Mitochondrial network in living larval drosophila motor neurons
A rare observation of drosophila mitochondria staring into the eyes of the experimenter. â’¸ Thomas Rival, IBDM

The second part aims at revisiting the involvement of the glutamate system in PD pathogenesis and pathophysiology. We previously developed a rat model mimicking the slowly progressing and asymmetrical degenerative process that characterize PD (Assous at al., 2014). In collaboration with the group of Franck Durif (University of Clermont Auvergne, CHU, CNRS), we are investigating the interhemispheric reactive changes affecting the main BG glutamate components in this model and their possible contribution to the evolution of nigrostriatal dopamine neuron death, using a combination of in vivo and ex-vivo approaches.

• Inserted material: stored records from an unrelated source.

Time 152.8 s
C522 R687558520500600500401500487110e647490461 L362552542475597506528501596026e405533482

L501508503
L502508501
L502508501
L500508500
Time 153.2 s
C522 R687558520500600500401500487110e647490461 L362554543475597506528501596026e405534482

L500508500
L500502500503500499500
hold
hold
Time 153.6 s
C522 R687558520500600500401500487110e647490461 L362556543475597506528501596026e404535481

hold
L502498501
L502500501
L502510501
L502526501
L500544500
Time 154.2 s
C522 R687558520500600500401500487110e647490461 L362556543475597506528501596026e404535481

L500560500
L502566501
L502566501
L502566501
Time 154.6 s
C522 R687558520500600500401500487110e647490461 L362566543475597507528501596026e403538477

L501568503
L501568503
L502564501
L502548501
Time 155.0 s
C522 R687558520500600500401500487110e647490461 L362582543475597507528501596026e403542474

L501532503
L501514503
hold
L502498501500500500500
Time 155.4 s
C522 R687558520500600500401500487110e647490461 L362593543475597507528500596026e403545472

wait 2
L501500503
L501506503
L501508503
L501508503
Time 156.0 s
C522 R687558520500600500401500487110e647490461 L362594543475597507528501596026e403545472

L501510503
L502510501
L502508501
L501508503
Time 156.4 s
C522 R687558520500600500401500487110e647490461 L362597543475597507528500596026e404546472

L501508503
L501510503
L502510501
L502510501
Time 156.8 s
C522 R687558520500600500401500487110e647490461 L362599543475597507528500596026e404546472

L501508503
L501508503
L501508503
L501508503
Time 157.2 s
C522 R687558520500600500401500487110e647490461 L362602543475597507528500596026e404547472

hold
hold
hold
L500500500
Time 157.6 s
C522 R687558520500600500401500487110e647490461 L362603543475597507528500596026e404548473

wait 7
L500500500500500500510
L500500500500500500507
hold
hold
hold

Progressive loss of dopamine neurons in the substantia nigra pars compacta (SNc delineated by dotted lines) in a model of PD based on dysfunction of excitatory amino acid transporters.
Progressive loss of dopamine neurons in the substantia nigra pars compacta (SNc delineated by dotted lines) in a model of PD based on dysfunction of excitatory amino acid transporters.

In parallel to these main research lines, we are involved in a collaborative project developed by Rosanna Dono in the team of Flavio Maina at the IBDM, which aims at improving the efficacy and safety of the cell-based replacement therapy for PD using human induced pluripotent stem cells (hiPSCs). The objective is to evaluate the potential of regulating the levels of glypican 4, a signaling modulator, as a strategy to foster hiPSCs differentiation towards the disease-relevant cell type, namely ventral midbrain dopamine neuron, and reduce their propensity to develop tumors upon brain transplantation in a rat PD model at different stages of in vitro differentiation (Corti et al., 2021).